Tried and Tested
“I’d rather do without Shakespeare than Mrs Beeton”
- preface to Mrs Beeton’s All About Cookery, 1923
Mrs Beeton had her own maxims
‘there is no work like morning work’
the good housewife and her assistants
observe neatness and regularity
boots and knives to be cleaned before breakfast.
This is the first stanza in a poem I wrote in 2003. It was the year that everything changed for me. I had just staged my first major historical play, The Widow of Wappan and my father died two months before. He said he hoped he would live to see this five year project of mine on stage, but he never did.
My parents died within two years of each other, having just celebrated their 50th wedding anniversary the year mum died. I was overwhelmed with grief and I began to write profusely. Poetry came pouring out as I unpacked my maternal lineage and the boxes of linen, recipe books and knitted garments my mother left.
I discovered this book she had in her kitchen stash and felt it summed up all of that unpaid, unacknowledged domestic work that was a hallmark of the ‘good housewife’. Mrs Beeton’s All AboutCookery was ostensibly about recipes, but really it was about domestic management, from kitchen organisation to laundry work.

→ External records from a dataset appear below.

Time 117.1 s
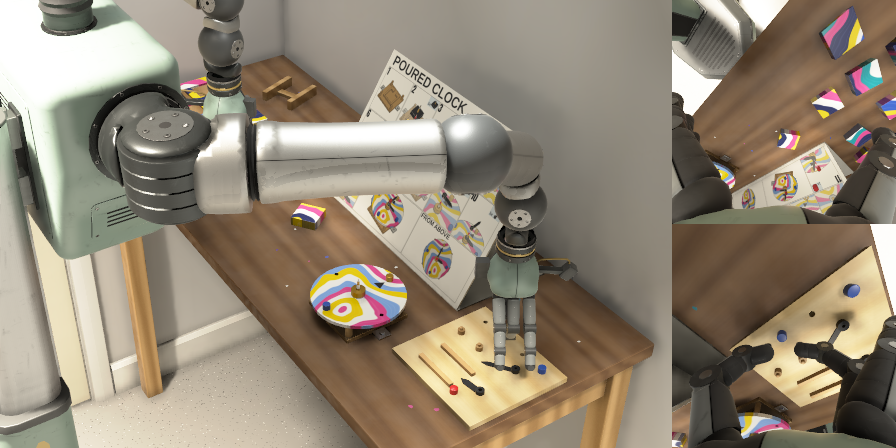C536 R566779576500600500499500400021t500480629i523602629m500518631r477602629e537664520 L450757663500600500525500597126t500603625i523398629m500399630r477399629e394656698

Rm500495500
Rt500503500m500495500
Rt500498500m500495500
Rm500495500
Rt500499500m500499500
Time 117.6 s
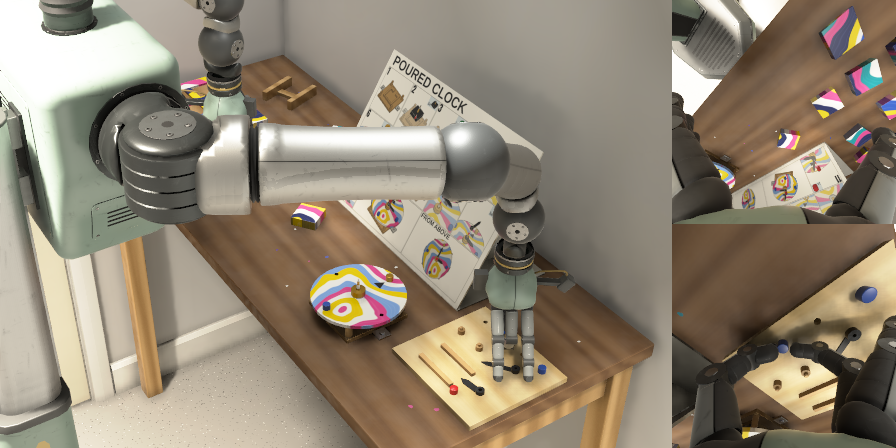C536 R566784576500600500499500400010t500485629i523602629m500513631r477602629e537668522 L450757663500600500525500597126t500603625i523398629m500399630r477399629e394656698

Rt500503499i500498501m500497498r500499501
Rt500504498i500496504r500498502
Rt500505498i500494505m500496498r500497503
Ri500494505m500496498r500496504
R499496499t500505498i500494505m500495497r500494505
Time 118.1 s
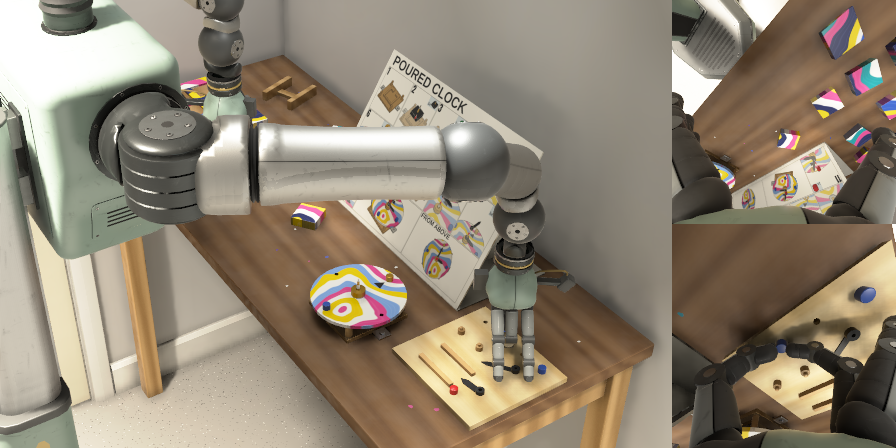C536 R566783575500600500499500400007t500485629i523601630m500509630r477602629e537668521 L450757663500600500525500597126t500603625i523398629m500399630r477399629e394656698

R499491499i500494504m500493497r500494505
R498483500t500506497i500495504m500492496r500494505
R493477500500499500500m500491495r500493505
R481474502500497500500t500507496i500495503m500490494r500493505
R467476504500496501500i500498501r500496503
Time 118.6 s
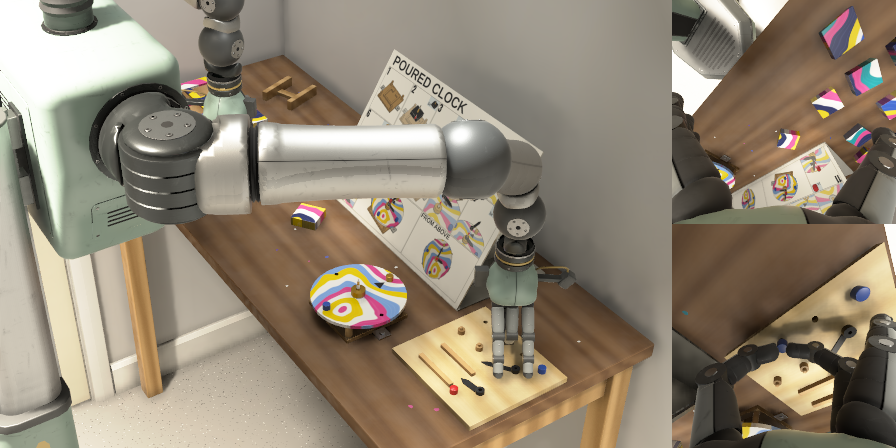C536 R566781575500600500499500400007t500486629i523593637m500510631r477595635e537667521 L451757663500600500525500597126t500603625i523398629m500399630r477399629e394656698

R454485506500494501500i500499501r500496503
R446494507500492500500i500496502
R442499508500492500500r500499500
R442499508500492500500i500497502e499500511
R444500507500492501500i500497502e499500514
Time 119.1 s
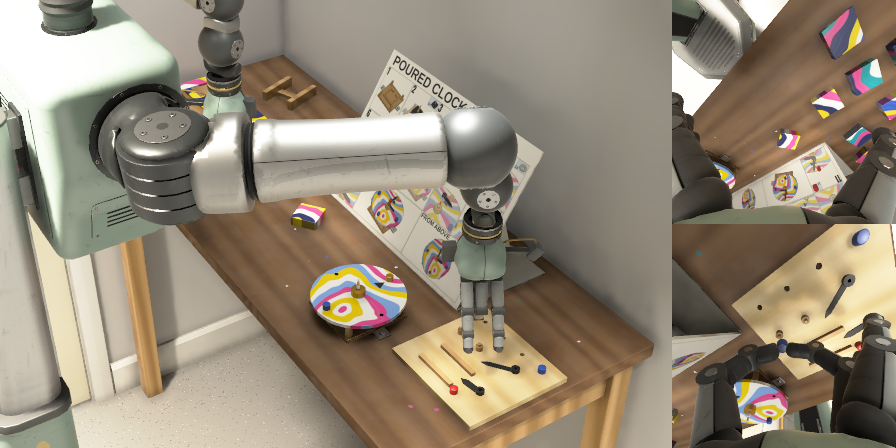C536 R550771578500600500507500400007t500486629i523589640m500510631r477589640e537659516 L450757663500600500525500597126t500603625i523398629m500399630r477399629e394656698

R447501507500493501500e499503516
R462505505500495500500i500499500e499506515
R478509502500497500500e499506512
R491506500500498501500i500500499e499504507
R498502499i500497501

The days are marked out according to task
Mondays are for laundry work
sorting, soaking,
boiling, bleaching, blueing
rinsing, starching, wringing
drying, damping, mangling
ironing and airing.
Tuesdays to Saturdays are for cleaning
sweeping, scrubbing
brushing, banging rugs
polishing with brasso and old rags
hands circling in a ritual of aroma and elbow grease
‘dip the torn pair of clean cotton underpants into Marveer
rub smoothingly over the carved wooden furniture legs
and burnish to a warm glow’.
I thought of Mrs Beeton and my poem Tried and Tested when I was writing about building good habits. Mrs Beeton believed that 'housekeeping “like all other arts, …must be cultivated”. I believe that creativity, especially, needs to be cultivated so that its becomes a sustainable, good habit.
I remember my first attempt at cooking a desert (in a saucepan over the open fire). How hard could it be, I thought. It is in a can - Big Sister’s Chocolate Self Saucing Pudding. I had watched my mother cook this and it was a really special treat. So I did what she had done, put the can in a pot of boiling water over the fire.

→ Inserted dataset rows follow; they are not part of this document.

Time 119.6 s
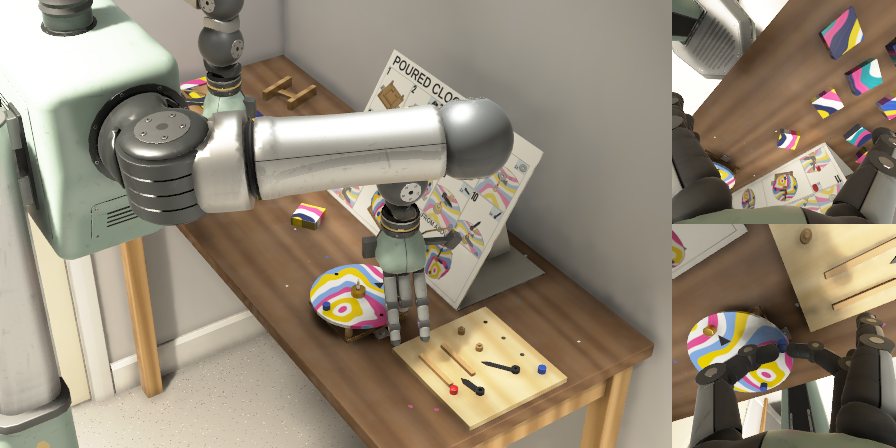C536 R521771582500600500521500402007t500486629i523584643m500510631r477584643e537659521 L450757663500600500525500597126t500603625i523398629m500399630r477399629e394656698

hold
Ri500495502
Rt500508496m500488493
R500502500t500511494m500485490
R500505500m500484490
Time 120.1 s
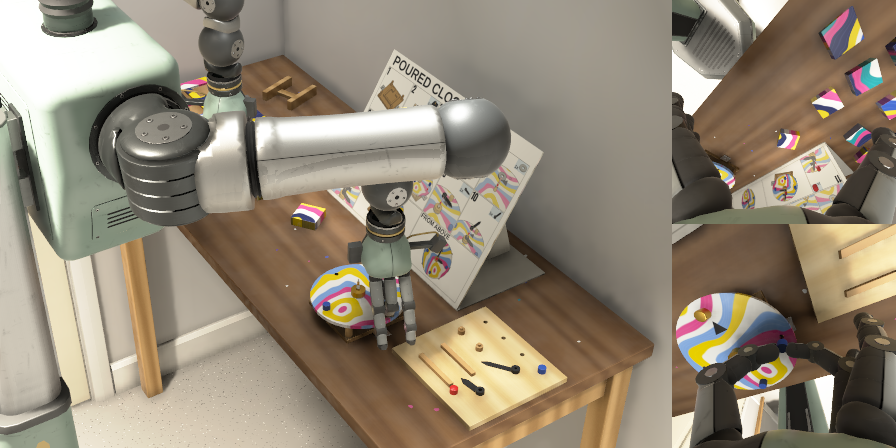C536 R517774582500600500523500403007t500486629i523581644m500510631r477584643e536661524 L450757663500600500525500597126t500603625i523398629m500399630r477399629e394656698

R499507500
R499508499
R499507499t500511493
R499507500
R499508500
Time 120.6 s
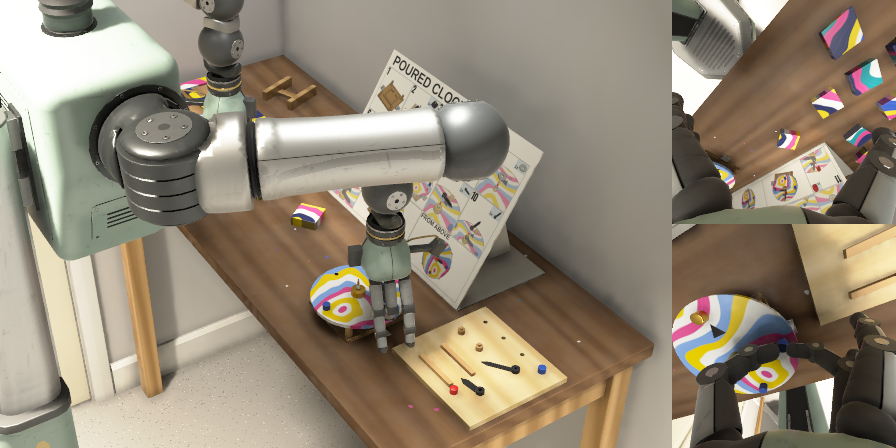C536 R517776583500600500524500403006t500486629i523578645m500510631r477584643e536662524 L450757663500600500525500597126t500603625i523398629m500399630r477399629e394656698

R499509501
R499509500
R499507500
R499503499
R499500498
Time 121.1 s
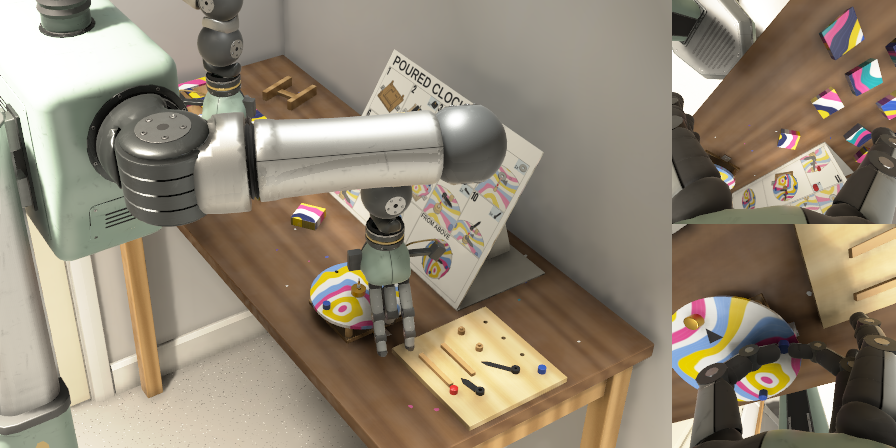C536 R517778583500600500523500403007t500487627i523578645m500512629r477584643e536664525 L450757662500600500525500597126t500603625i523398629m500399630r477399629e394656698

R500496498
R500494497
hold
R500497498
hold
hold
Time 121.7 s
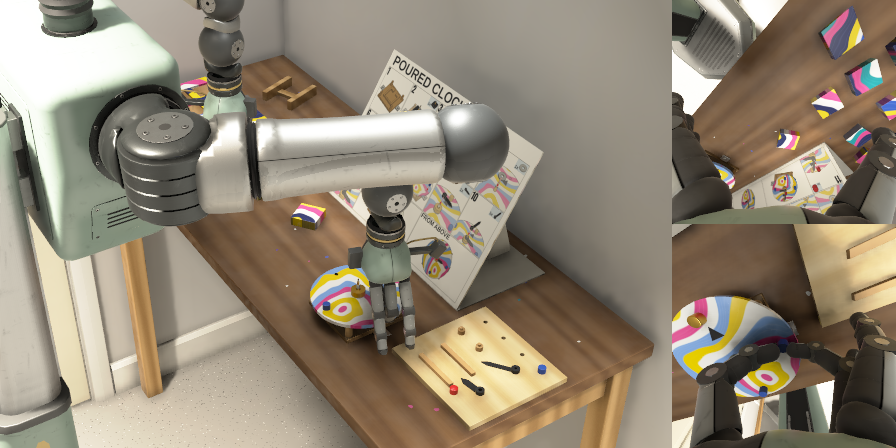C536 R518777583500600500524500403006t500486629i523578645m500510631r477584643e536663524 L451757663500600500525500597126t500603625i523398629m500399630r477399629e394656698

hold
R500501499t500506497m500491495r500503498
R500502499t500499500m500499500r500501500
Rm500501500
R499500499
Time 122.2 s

OK you might know what is going to happen next. I certainly didn’t. The whole thing exploded from the fire with an almighty bang. There was chocolate sauce dripping from the trees, my hair, over the dogs. What an embarrassing nightmare ( I was trying to impress my boyfriend at the time with my meal making skills).

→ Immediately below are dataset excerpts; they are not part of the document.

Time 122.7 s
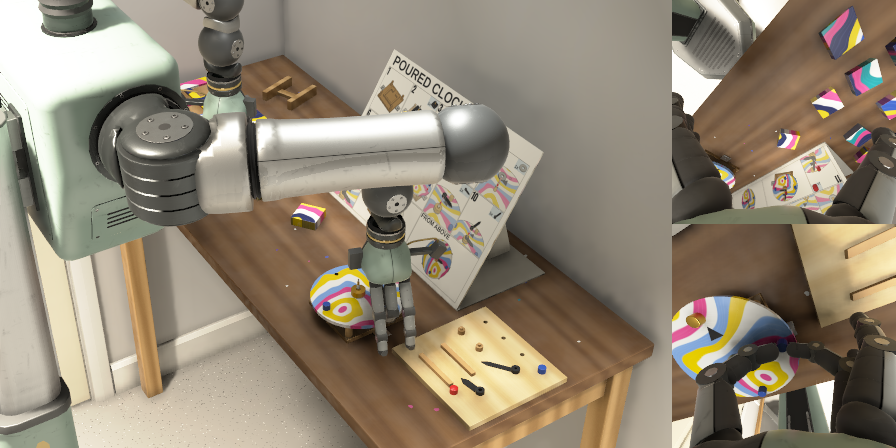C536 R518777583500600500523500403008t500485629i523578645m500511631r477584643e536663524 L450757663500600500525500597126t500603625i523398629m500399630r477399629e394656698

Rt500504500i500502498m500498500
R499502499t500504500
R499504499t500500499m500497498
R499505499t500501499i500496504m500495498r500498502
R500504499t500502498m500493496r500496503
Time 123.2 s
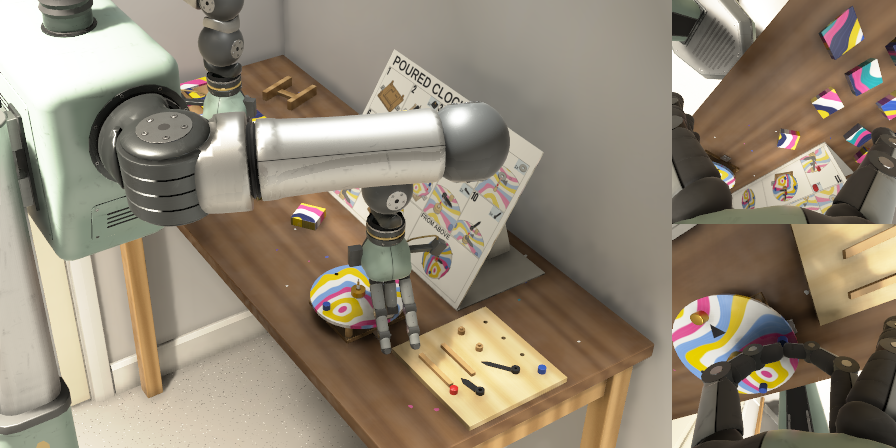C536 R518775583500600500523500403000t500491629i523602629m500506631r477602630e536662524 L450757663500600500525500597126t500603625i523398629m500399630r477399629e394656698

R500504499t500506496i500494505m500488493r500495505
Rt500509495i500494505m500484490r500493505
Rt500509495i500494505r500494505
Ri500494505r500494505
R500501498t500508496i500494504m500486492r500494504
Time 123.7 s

I thought I knew how to do this very simple thing. But I neglected the secret trick. I never knew about it because I was too impatient when I watched my mother cooking and wanted success fast without going through the step by step process. The trick being you have to puncture the can first so the air can escape. DUH!
So the point of the story being that creativity, like cooking can be learned. The more you do it, the better you get. You make one disaster, fine you move on and keep going. You learn the tricks and keep experimenting. Creativity is an art to be cultivated and nourished.
I’ve never forgotten that episode and it all comes back to me with that meal, that poem and Mrs Beeton. I’ve included some pics from the book with the random newspaper clippings and red Toblerone aluminium foil that were carefully preserved within its pages. Don’t you love the mechanical crockery washer!